I see no reason why the same challenge should not also apply to the pressures faced by organisms in rivers where, again, we can get a certain amount of useful information from a coarse analysis of distribution in relation to (let’s say) average nutrient concentrations in a reach, but cannot really understand the reasons behind the spatial and temporal variation that we see in our data.  This mismatch between the scale at which organisms respond and the scale at which we study them is, I suspect, an even bigger problem for those of us who study the microscopic world.

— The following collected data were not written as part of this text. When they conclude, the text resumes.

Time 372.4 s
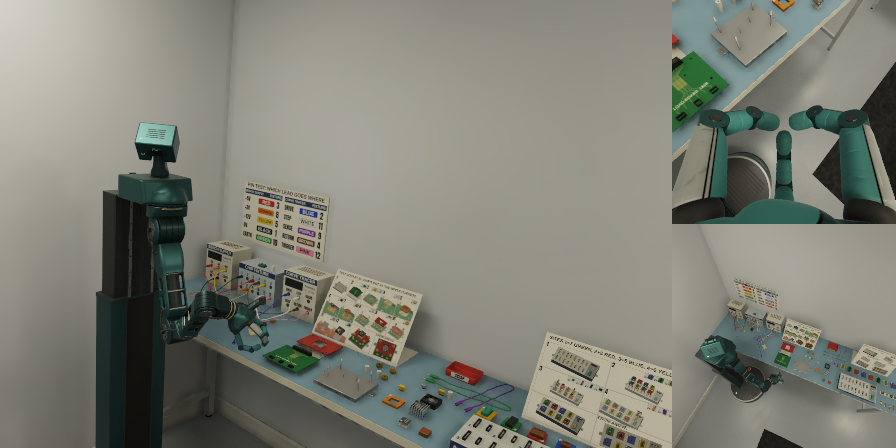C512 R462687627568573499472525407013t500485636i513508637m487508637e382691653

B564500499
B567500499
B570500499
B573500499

A second illustration came at the same meeting in a talk by Honor Prentice from the University of Lund in Sweden.  She was dabbling in molecular biology years before this became a fashionable pastime for ecologists and has, over her career, developed some fascinating insights into how the structure of both plant communities and populations of individuals vary over short distances.  Her work has focussed on the island of Öland in Sweden which has the largest extent of alvar (limestone pavement) in Europe.   The system of grikes (the slabs) and clints (the fissures which separate the grikes) create quite different microclimates – the cool, moist conditions in the latter can create bog-like conditions with much lower pH than the limestone clints.   These differences influence not just the composition of the community but the genetic structure of species within these communities too.  I left thinking that if she could detect such differences at a scale barely more than one order of magnitude greater than the organisms, then how much more variation am I missing, with perhaps a five order of magnitude difference between organism size and sampling scale?

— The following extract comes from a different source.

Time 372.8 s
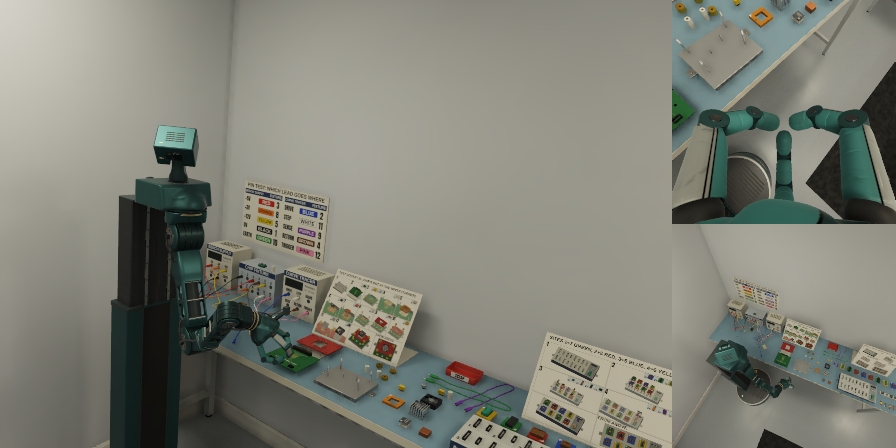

Based on these two studies, we would need to sample biofilms at a scale of about 1 mm2 in order to get a meaningful understanding of habitat patchiness in stream benthic algae.  That might just be possible with Next Generation Sequencing technologies, though I am not sure how one would go about collecting environmental data at that scale needed to explain what is going on.  Meanwhile, I am left with the coarse approach to sampling that is inevitable when you are five orders of magnitude bigger than the organism that you want to collect, and my imagination.

References

Potter, K.A., Woods, H.A. & Pincebourde, S. (2013).  Microclimatic changes in global change biology.   Global Change Biology 19: 2932-2939.

Prentice, H.C., Lonn, M., Lefkovitch, L.P. & Runyeon, H. (1995).   Associations between allele frequencies in Festuca ovina and habitat variation in the alvar grasslands on the Baltic island of OlandJournal of Ecology 83: 391-402.